Свинцов открыл дверь в соседнюю комнату и позвал Волкова. Волков робко переступил порог, а когда увидел лежащего под столом председателя, вовсе позеленел и затрясся от страха.

– Вы знаете этого человека? – кивнул лейтенант на неподвижно распластанное тело.

– Незнаком! – прокричал Волков, прикусив с перепугу язык.

– Как незнаком? – удивился лейтенант. – Кто же это?
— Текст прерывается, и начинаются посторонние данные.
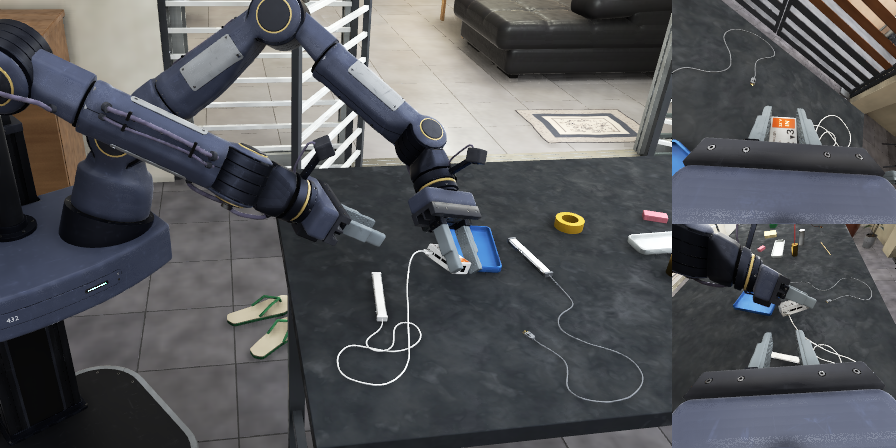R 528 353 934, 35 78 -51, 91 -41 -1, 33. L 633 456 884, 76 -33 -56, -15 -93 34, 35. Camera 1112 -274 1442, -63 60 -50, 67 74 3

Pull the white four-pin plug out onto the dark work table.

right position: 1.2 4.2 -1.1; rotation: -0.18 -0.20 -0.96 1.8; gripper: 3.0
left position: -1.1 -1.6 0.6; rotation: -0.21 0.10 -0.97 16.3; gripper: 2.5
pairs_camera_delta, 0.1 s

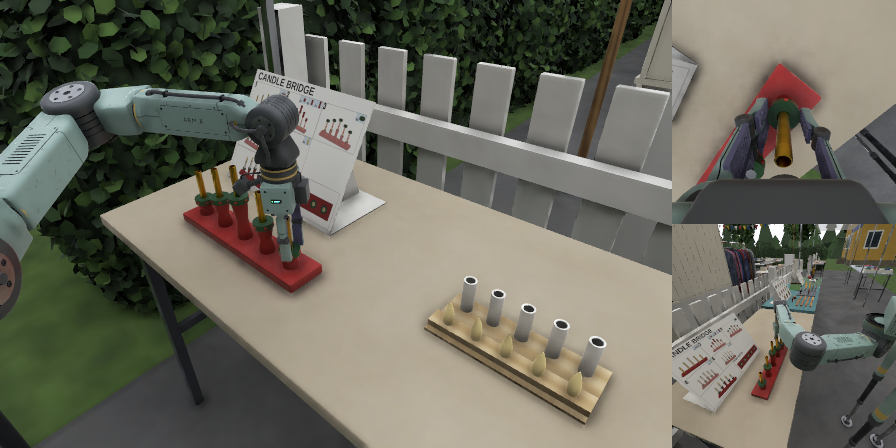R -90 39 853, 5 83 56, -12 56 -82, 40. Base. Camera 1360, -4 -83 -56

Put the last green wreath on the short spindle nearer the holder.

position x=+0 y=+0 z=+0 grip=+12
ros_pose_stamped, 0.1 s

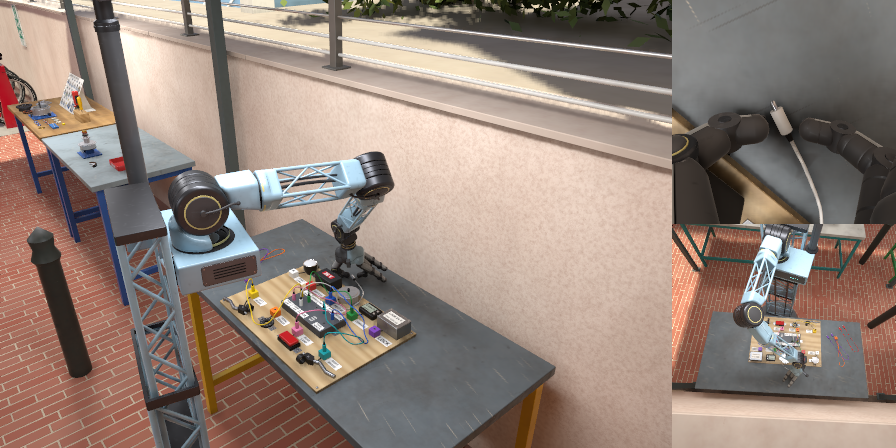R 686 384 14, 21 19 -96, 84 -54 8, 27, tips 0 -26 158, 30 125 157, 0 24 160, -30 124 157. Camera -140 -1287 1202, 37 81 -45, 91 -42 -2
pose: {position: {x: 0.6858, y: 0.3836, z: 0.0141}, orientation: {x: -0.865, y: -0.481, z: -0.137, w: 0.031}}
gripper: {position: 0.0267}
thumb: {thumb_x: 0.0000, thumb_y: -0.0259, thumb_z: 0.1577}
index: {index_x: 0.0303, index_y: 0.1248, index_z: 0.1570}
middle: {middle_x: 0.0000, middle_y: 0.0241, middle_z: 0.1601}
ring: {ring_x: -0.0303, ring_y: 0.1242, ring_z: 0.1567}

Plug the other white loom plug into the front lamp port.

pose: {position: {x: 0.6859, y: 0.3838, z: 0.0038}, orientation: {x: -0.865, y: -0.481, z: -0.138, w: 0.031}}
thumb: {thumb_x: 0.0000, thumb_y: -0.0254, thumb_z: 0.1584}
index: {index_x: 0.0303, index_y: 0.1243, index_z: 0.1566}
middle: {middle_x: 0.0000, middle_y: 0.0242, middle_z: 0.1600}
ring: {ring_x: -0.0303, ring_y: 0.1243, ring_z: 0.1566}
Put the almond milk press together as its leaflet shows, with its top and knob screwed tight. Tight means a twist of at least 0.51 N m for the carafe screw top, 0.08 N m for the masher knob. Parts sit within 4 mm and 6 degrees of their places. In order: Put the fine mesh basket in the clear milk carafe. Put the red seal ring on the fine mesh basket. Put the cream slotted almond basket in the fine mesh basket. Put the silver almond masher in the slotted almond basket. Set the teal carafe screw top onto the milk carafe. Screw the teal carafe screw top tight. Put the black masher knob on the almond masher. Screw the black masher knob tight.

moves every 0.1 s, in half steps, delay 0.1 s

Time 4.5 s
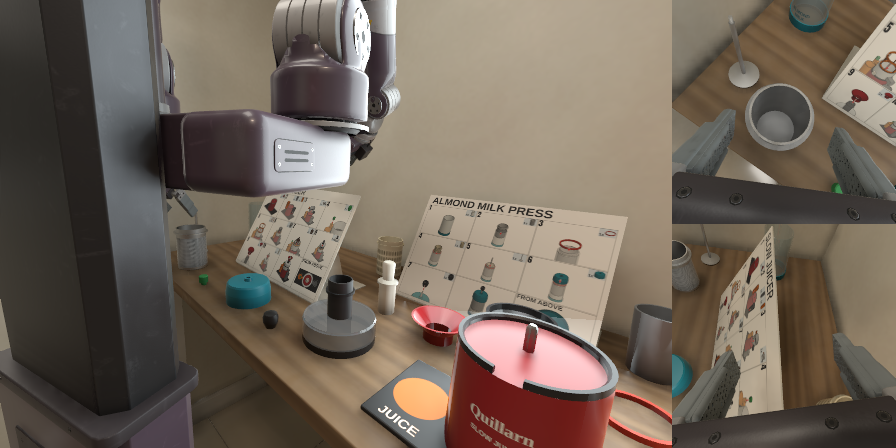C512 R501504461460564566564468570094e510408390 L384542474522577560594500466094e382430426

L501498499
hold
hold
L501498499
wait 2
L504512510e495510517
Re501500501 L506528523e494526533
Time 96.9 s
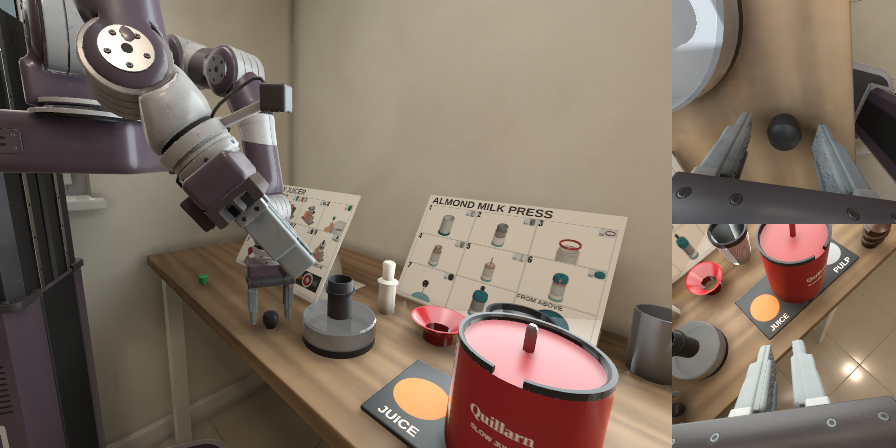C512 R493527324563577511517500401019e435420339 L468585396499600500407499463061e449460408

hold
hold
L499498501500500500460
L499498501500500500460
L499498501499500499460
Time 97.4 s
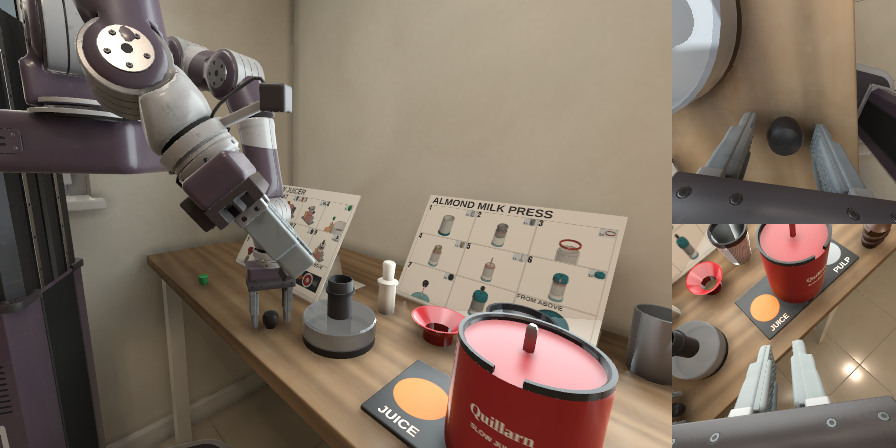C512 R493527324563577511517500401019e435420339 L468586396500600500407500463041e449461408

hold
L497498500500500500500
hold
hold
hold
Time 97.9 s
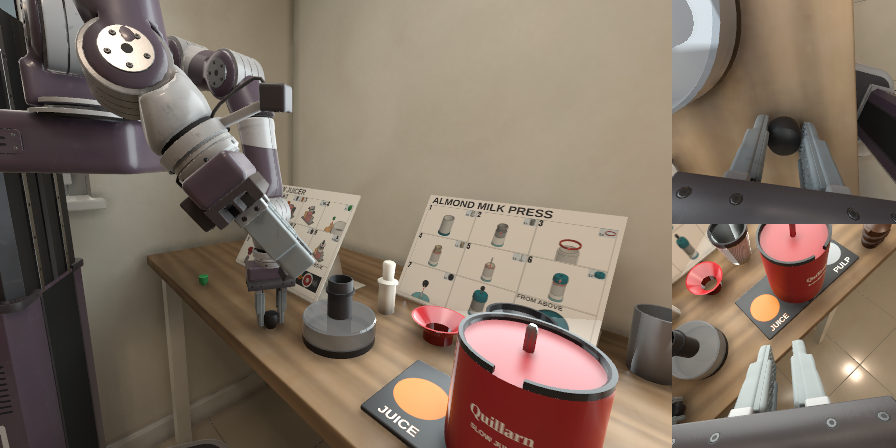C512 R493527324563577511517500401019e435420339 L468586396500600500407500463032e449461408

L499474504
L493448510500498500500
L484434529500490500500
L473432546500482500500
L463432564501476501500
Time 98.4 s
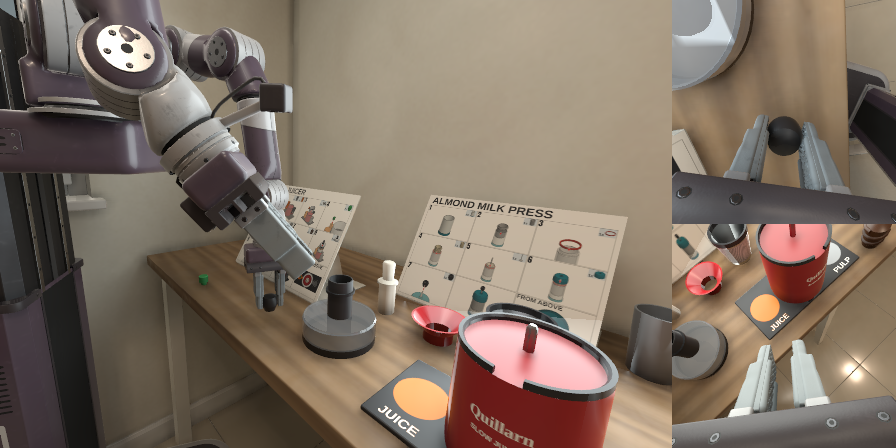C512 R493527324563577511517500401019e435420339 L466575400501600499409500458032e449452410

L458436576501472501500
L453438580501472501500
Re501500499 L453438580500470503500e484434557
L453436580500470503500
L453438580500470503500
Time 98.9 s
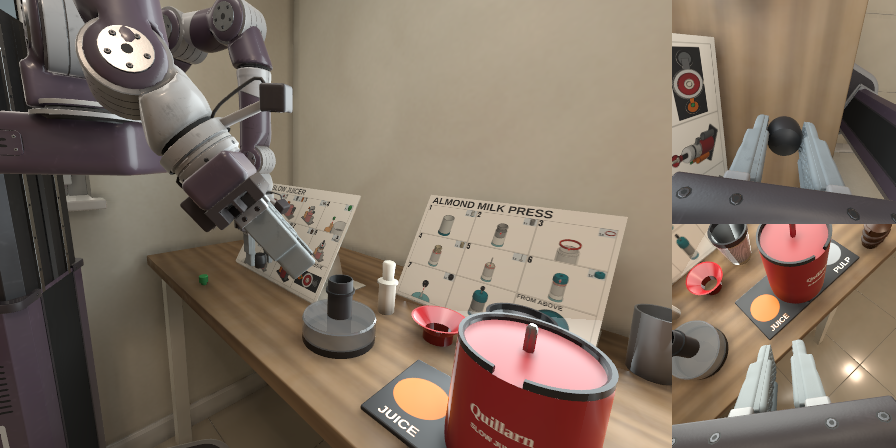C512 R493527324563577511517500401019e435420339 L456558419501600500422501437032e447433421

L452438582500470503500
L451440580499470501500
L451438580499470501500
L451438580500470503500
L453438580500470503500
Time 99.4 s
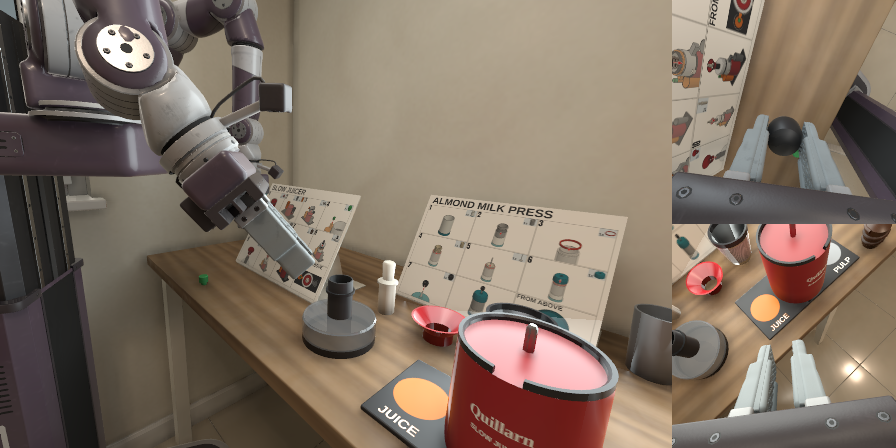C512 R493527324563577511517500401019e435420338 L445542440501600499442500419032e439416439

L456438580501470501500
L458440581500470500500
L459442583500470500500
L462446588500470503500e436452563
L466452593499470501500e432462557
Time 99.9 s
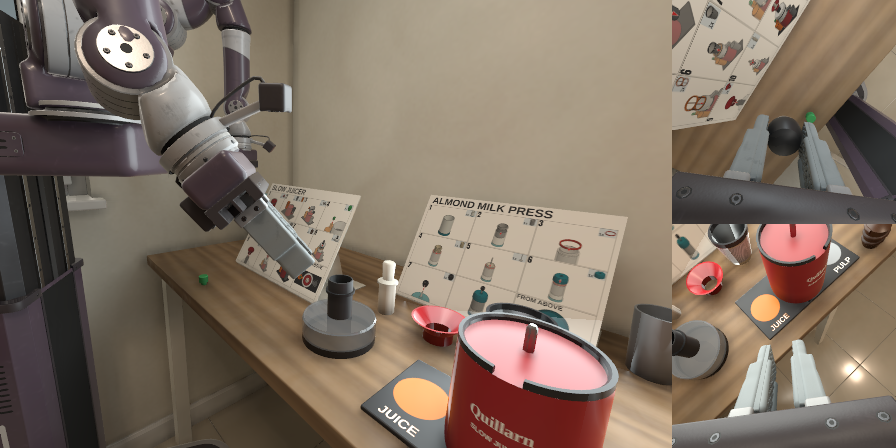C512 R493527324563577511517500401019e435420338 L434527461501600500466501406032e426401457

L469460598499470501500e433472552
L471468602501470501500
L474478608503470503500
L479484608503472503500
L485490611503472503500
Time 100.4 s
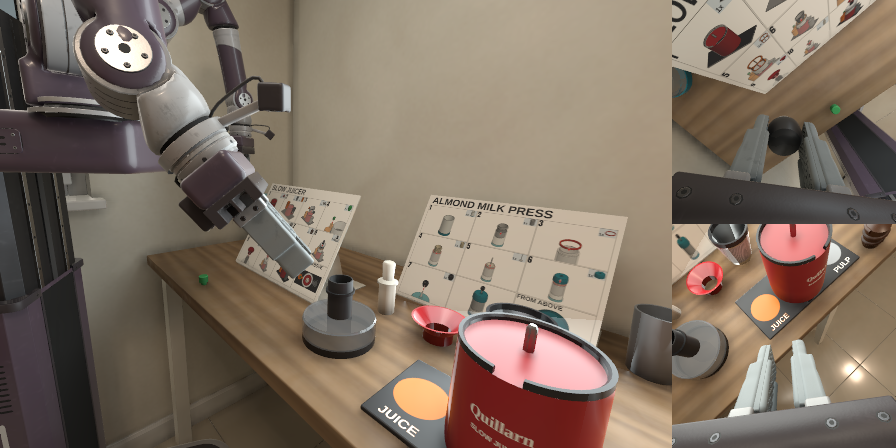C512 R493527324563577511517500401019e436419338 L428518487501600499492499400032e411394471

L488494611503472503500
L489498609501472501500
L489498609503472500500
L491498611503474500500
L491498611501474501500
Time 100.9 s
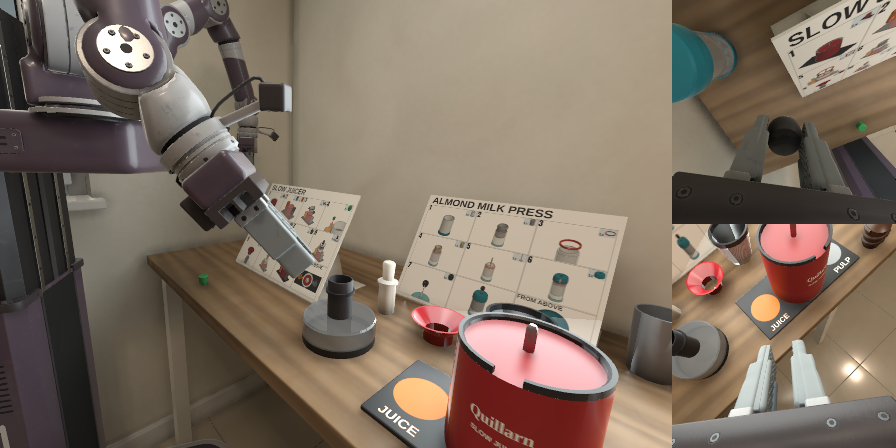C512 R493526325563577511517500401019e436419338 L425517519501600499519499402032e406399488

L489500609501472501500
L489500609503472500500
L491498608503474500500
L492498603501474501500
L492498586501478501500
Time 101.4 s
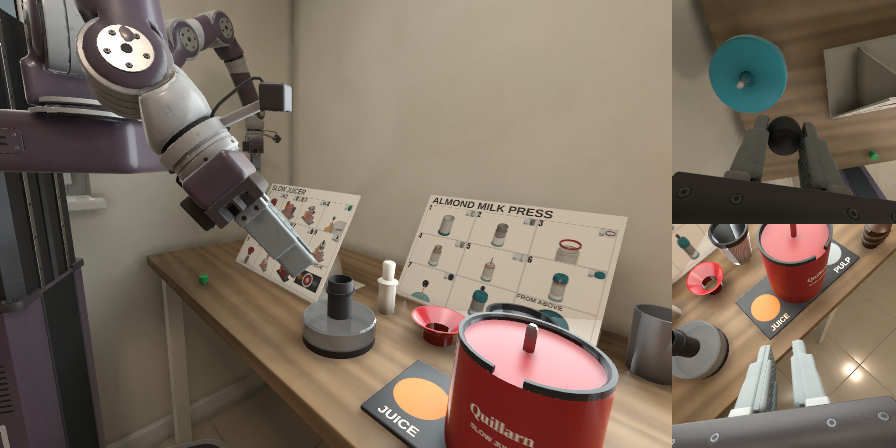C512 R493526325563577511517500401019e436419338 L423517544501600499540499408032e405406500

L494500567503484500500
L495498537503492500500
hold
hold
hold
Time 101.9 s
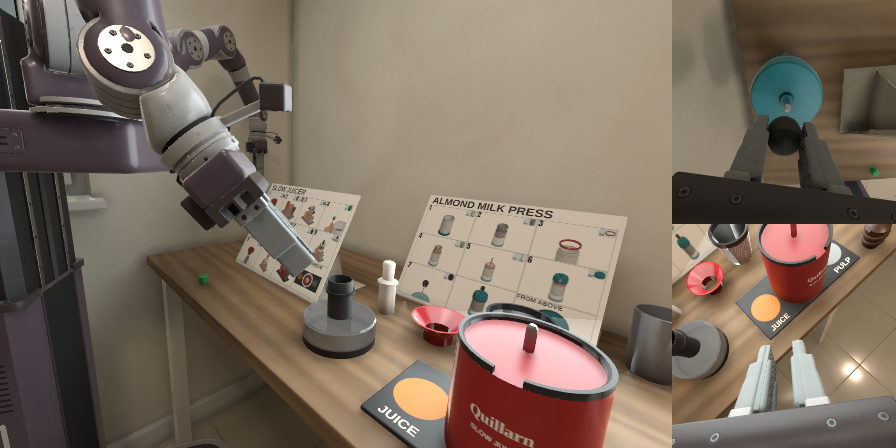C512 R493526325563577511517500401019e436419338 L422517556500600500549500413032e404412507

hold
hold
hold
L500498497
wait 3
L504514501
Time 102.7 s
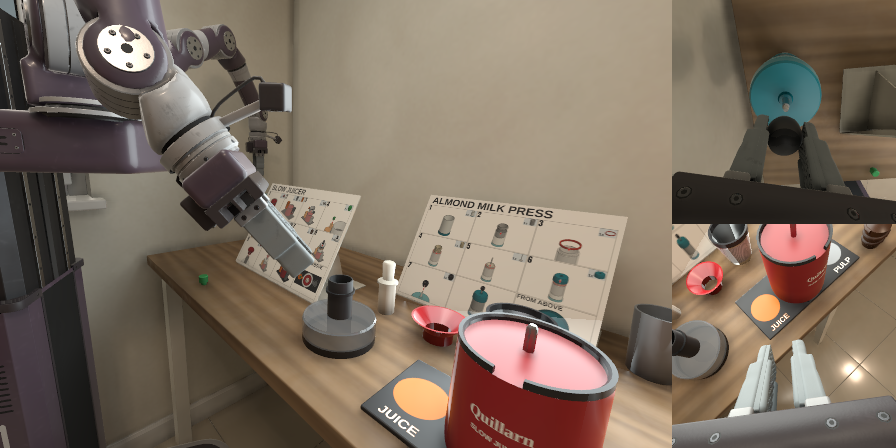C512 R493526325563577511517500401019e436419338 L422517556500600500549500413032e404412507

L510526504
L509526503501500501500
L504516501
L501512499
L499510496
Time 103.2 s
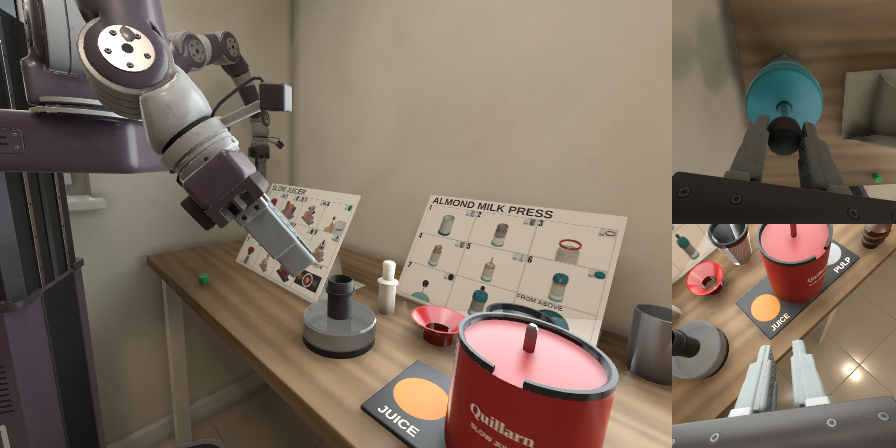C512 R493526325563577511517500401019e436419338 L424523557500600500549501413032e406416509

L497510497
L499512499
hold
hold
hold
– Председатель Голубев, – теряясь от нелепости своих ответов, пролепетал Волков. – Но я с ним только по службе, а в смысле личных отношений мы даже не разговаривали.

– Так уж не разговаривали? – недоверчиво посмотрел лейтенант. – Что ж это, вы встречались и ни разу ни одним словом не перемолвились?

– Ни одним… Ей-богу, ни одним. Я, конечно, беспартийный… образование у меня маленькое, я в этих делах ничего не понимаю.

– А мы тебя научим понимать, – с места сказал Свинцов.

– Он мне однажды, правда, сказал, что труды Маркса – Энгельса рабочему человеку понять трудно, тут, мол, нужно иметь специальную политическую подготовку.

– Так, – сказал лейтенант. – И все?

– И все.

Свинцов тяжело шагнул к Волкову и приставил к его носу огромный красный кулак, заляпанный родинками или веснушками.

– Ты у меня брось запираться, а то я тебе нос набок сверну. Тебя лейтенант вежливо спрашивает, так ты, падло, вежливо отвечай.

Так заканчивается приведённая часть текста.